Слова Тайменя потом долго не давали Соловью спать. Может быть, прав мудрый, битый новгородец, и стоит лишь сказать нагрянувшим попам и дружинникам, что согласен он с их верой, а жить по старине?! Только тайно; говорить одно, но думать иное, днем ходить к чужим богам, а по ночам доставать из тайных мест своих кумиров и поклоняться им? Все будет удобно; один Пепела тогда окажется человеком, нелепо погибшим из-за своих богов. Но разве старый волхв ошибся и умер без толку, зазря?! Нет ведь! Все тверже понимал это Соловей. Старик не выбирал свой путь, он не мог решить

— пойду так или эдак! Для него оставалась лишь смерть. Однако вот он, Всеслав, так поступить не сможет, убоится гибели, но и предавать кумиров и ирье тоже не посмеет. Значит, он решил верно — надо бежать!

Ранним утром Соловей очнулся оттого, что его осторожно расталкивал Таймень. Открыв глаза, Всеслав увидел сперва горящую лучину, потом строгое, изменившееся лицо новгородца.

— Вставай, пора уже!

Он медленно оделся, обулся. В землянке все еще спали — кто-то громко храпел, другой жалобно постанывал.

Ставр стоял возле домовины, в которой лежал Пепела, и ждал, угрюмо глядя перед собой. Серое утро висело над Киевом, и в рассветном безмолвии изредка свистели ранние птицы.

...Удивительно, что и сегодня, много лет спустя, волхв Соловей ясно помнил чувство горького одиночества, охватившее его в то утро. Глядя на серое, повернутое к пасмурному небу лицо старика Пепелы, Всеслав, как никогда, ясно сознавал, что напрасно пришел в великий город, жестоко ошибся, думая, что, смешавшись с толпой бесчисленных русских изгоев, будет тут жить увереннее, чем прежде, на своей отчей земле...
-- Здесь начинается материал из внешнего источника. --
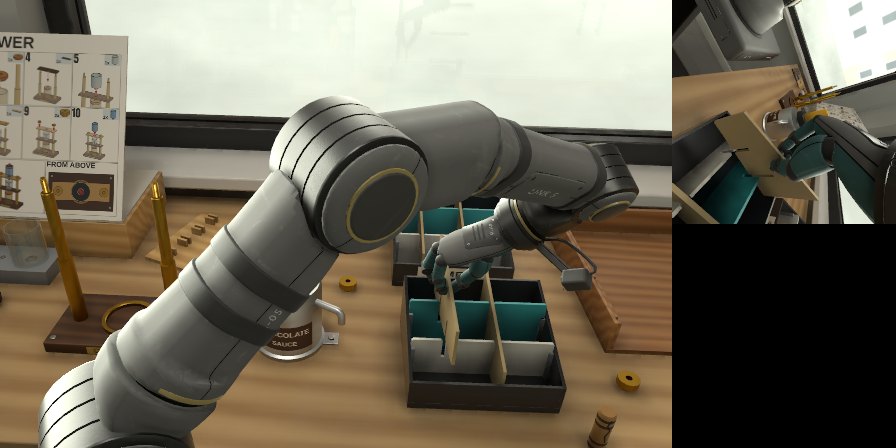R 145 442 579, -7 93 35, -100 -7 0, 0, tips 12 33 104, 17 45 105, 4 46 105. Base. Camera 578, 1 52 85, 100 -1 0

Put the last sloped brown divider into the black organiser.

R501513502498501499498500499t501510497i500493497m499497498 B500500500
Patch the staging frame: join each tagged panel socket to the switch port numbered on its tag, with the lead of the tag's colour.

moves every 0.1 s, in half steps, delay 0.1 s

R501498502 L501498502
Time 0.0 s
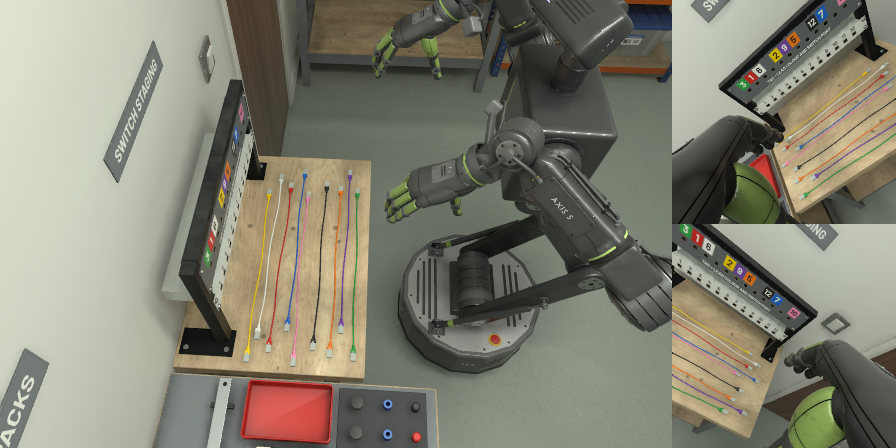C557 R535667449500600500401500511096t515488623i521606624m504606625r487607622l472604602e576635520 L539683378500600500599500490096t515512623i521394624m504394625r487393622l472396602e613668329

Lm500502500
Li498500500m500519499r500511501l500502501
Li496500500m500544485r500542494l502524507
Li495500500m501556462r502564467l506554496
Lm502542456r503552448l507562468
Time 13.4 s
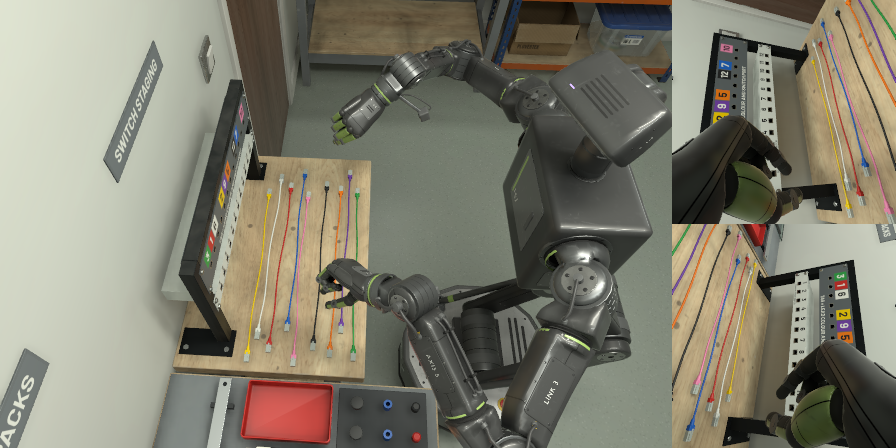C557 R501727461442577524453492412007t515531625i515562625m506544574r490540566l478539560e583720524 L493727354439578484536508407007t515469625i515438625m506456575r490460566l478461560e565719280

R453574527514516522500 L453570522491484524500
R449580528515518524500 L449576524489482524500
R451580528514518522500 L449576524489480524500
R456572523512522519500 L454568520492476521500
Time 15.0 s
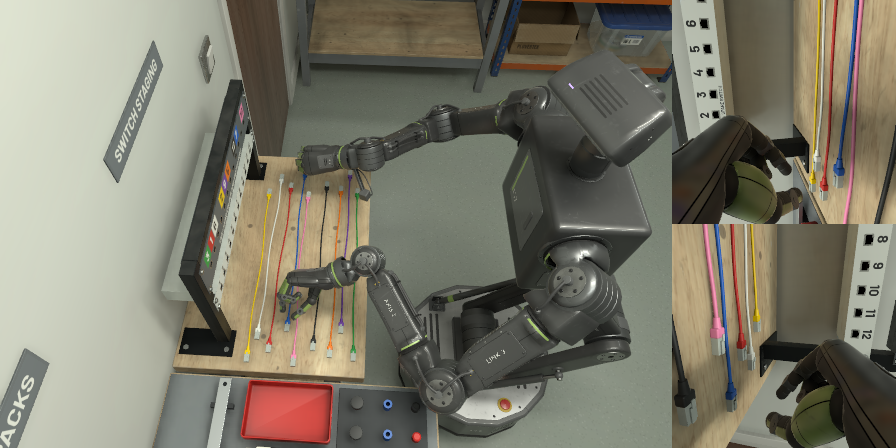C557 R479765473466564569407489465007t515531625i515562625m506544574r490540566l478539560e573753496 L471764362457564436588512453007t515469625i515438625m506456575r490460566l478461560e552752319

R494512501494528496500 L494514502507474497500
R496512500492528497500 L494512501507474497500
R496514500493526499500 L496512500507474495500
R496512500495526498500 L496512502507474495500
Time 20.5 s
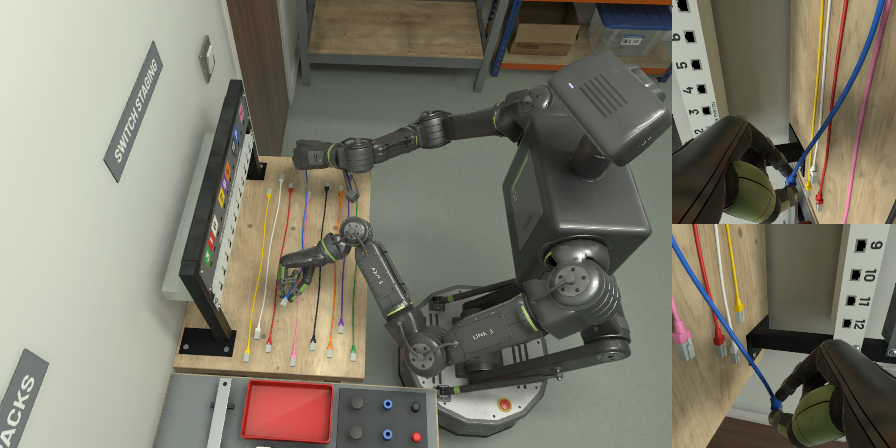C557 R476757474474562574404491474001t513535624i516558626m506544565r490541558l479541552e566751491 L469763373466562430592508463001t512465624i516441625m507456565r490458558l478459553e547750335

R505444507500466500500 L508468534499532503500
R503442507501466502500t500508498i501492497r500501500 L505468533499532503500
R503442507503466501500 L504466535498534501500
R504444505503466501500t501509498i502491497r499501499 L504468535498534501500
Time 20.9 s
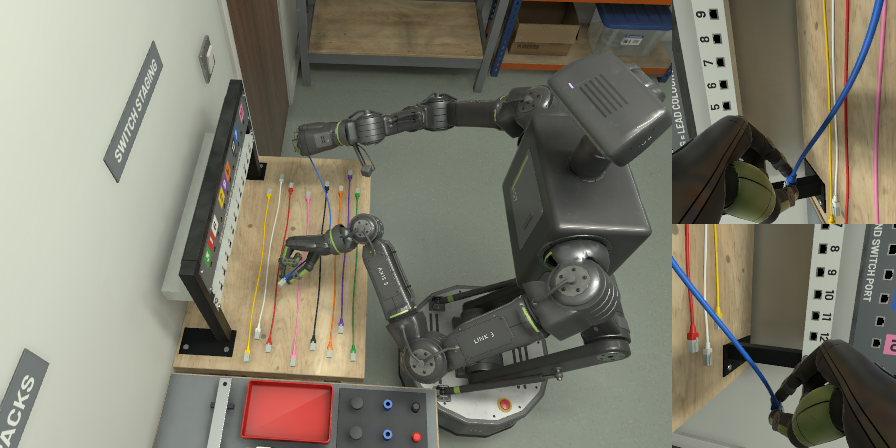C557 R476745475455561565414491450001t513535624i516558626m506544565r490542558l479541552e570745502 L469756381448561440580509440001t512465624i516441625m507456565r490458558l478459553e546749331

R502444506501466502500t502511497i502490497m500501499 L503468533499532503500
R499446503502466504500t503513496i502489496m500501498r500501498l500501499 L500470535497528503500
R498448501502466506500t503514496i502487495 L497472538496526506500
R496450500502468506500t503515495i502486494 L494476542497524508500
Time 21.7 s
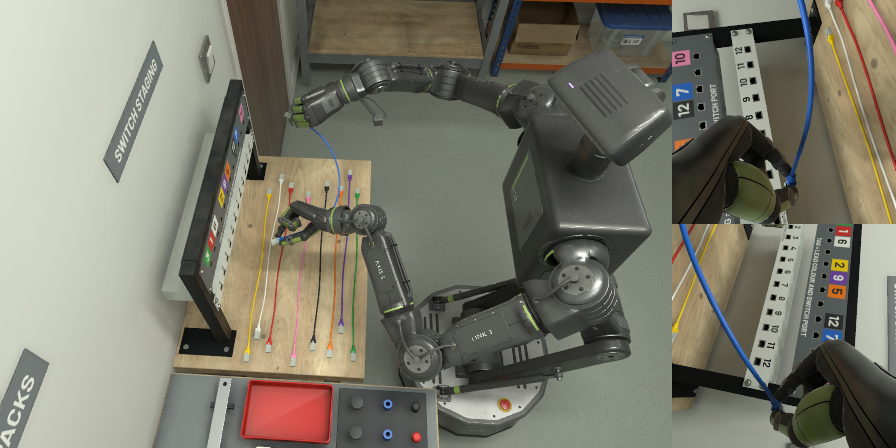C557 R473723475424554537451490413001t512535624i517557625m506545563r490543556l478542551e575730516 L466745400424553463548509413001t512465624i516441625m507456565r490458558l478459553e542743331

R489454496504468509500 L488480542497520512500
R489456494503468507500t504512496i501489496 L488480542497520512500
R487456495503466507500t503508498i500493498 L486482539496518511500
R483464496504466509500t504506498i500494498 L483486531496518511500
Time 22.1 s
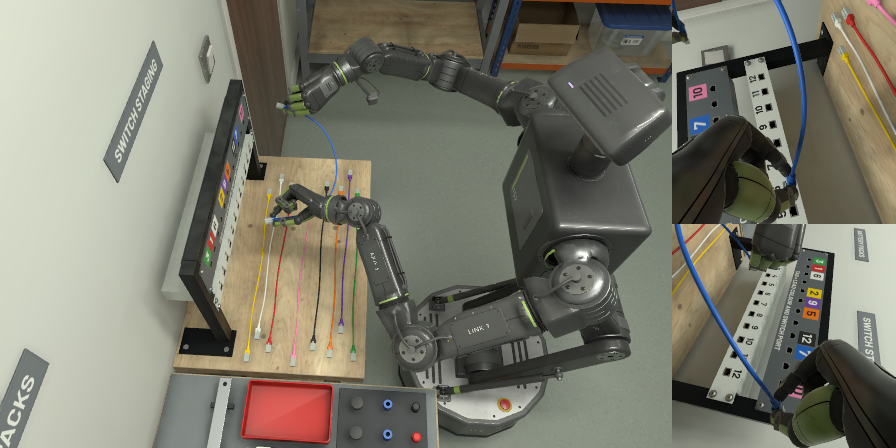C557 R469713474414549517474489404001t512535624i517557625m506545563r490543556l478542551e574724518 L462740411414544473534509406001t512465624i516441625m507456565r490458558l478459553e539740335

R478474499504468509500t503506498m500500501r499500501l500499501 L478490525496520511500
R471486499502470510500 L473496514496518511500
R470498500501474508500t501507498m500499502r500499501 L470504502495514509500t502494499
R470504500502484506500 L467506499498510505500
Таймень поднял на Соловья глаза, молча вскинул на плечо окованные железом деревянные лопаты и пошел к воротам. Когда выбрались на улицу, Всеслав удивился глубокой тишине. Ни в одной кузнице не стучали молотки, ни в одной избе не топилась печь, и во дворах не копошились возле птицы и скотины бабы.

Пройдя несколько непривычно пустынных улиц, Ставр и Соловей увидели у изгороди, возле одной из изб, столпившихся вокруг кого-то людей. Среди них стоял незнакомый ремесленникам попин, который, выкрикнув несколько слов по-гречески, смолкал и ждал, пока пожилой толмач переложит его речь.

— Чада божия, послушайте учения истинного, — равнодушно бубнил толмач. — Вы во тьме суеверия утоплены, веруете в волхвов, будто те через дьявола могут все творить; окаменело в вас сердце ваше; только молитвами, верой в единого бога Христа сохраните себя от сетей неприязненных. Один бог на небе, так было и будет, пока солнце сияет и весь мир стоит... Нечестивые же дела далеки от разума. Идолы, которым вы поклоняетесь, не боги, но дерево, сделанное руками человеческими; ныне вы их почитаете, а они уже сгинули и иссечены и сожжены. Бог есть один, ему служат христиане и поклоняются, ибо он сотворил небо и землю, солнце, луну, и звезды, и человека, и дал ему жить на земле; ему вы и должны верить. А ваши боги ничего в мире не сотворили, но сами сделаны руками человеческими и потому просто бесы. Мы же в того веруем, кого же пророки предвозвестили, что богу родиться от девы, а другие, что ему быть распятым и погребенным, но в третий день воскреснет и на небеса взойдет. Люди тех пророков побивали, других мучили, и, когда сбылось проречение пророков, сошел бог на землю и, распятие приняв, воскрес и на небеса вознесся. И он судит всех приходящих к нему, и праведные веселятся, а грешные приимут мучительство!

Остановившись и снова выслушав попина, толмач выкрикнул:

— Кто хочет стоять с праведными, тот пусть крестится! Нет на земле лучшего исповедания, и Христос лучше всех других богов! Если бы этот закон был порочен, то не приняла бы его бабка вашего князя, мудрейшая из всех человеков Ольга. Потому надлежит вам сегодня креститься в реке и сказать: "Верую во единого бога отца вседержителя, творца небу и земли!"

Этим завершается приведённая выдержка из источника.